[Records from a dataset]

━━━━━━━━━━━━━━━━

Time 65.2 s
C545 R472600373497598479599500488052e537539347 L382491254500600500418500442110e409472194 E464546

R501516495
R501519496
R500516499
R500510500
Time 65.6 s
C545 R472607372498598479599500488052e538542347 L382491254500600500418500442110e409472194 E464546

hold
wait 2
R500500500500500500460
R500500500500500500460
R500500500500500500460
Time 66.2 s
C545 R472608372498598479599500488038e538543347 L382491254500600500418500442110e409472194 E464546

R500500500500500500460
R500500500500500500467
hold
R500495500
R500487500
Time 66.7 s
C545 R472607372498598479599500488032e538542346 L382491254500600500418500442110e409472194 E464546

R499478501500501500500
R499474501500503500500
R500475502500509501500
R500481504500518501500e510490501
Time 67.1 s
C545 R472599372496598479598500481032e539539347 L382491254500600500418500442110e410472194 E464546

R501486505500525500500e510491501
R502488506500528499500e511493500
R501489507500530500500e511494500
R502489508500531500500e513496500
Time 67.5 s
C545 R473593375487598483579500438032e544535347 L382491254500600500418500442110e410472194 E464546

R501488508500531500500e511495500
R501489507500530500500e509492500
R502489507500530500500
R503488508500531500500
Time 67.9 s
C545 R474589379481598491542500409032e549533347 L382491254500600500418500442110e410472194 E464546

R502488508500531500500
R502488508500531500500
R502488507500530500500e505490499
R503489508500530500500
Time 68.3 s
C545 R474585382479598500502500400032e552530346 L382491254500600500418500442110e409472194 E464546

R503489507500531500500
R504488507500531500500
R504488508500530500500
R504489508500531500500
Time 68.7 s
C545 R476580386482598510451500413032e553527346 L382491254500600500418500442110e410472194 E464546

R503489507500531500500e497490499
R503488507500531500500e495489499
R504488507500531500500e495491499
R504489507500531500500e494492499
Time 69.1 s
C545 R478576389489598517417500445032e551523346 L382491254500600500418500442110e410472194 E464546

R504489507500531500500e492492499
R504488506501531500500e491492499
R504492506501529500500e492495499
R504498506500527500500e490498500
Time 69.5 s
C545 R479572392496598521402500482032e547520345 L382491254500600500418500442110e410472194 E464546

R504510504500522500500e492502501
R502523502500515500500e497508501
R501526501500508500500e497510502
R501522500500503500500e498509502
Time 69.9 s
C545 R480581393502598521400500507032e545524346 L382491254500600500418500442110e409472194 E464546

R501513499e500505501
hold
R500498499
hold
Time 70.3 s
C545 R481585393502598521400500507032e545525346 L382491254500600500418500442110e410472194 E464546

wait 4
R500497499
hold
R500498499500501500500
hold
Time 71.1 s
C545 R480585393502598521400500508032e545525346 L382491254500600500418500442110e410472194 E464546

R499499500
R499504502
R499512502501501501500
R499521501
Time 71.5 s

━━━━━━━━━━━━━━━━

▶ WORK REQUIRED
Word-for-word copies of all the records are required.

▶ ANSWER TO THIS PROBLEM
Time 65.2 s
C545 R472600373497598479599500488052e537539347 L382491254500600500418500442110e409472194 E464546

R501516495
R501519496
R500516499
R500510500
Time 65.6 s
C545 R472607372498598479599500488052e538542347 L382491254500600500418500442110e409472194 E464546

hold
wait 2
R500500500500500500460
R500500500500500500460
R500500500500500500460
Time 66.2 s
C545 R472608372498598479599500488038e538543347 L382491254500600500418500442110e409472194 E464546

R500500500500500500460
R500500500500500500467
hold
R500495500
R500487500
Time 66.7 s
C545 R472607372498598479599500488032e538542346 L382491254500600500418500442110e409472194 E464546

R499478501500501500500
R499474501500503500500
R500475502500509501500
R500481504500518501500e510490501
Time 67.1 s
C545 R472599372496598479598500481032e539539347 L382491254500600500418500442110e410472194 E464546

R501486505500525500500e510491501
R502488506500528499500e511493500
R501489507500530500500e511494500
R502489508500531500500e513496500
Time 67.5 s
C545 R473593375487598483579500438032e544535347 L382491254500600500418500442110e410472194 E464546

R501488508500531500500e511495500
R501489507500530500500e509492500
R502489507500530500500
R503488508500531500500
Time 67.9 s
C545 R474589379481598491542500409032e549533347 L382491254500600500418500442110e410472194 E464546

R502488508500531500500
R502488508500531500500
R502488507500530500500e505490499
R503489508500530500500
Time 68.3 s
C545 R474585382479598500502500400032e552530346 L382491254500600500418500442110e409472194 E464546

R503489507500531500500
R504488507500531500500
R504488508500530500500
R504489508500531500500
Time 68.7 s
C545 R476580386482598510451500413032e553527346 L382491254500600500418500442110e410472194 E464546

R503489507500531500500e497490499
R503488507500531500500e495489499
R504488507500531500500e495491499
R504489507500531500500e494492499
Time 69.1 s
C545 R478576389489598517417500445032e551523346 L382491254500600500418500442110e410472194 E464546

R504489507500531500500e492492499
R504488506501531500500e491492499
R504492506501529500500e492495499
R504498506500527500500e490498500
Time 69.5 s
C545 R479572392496598521402500482032e547520345 L382491254500600500418500442110e410472194 E464546

R504510504500522500500e492502501
R502523502500515500500e497508501
R501526501500508500500e497510502
R501522500500503500500e498509502
Time 69.9 s
C545 R480581393502598521400500507032e545524346 L382491254500600500418500442110e409472194 E464546

R501513499e500505501
hold
R500498499
hold
Time 70.3 s
C545 R481585393502598521400500507032e545525346 L382491254500600500418500442110e410472194 E464546

wait 4
R500497499
hold
R500498499500501500500
hold
Time 71.1 s
C545 R480585393502598521400500508032e545525346 L382491254500600500418500442110e410472194 E464546

R499499500
R499504502
R499512502501501501500
R499521501
Time 71.5 s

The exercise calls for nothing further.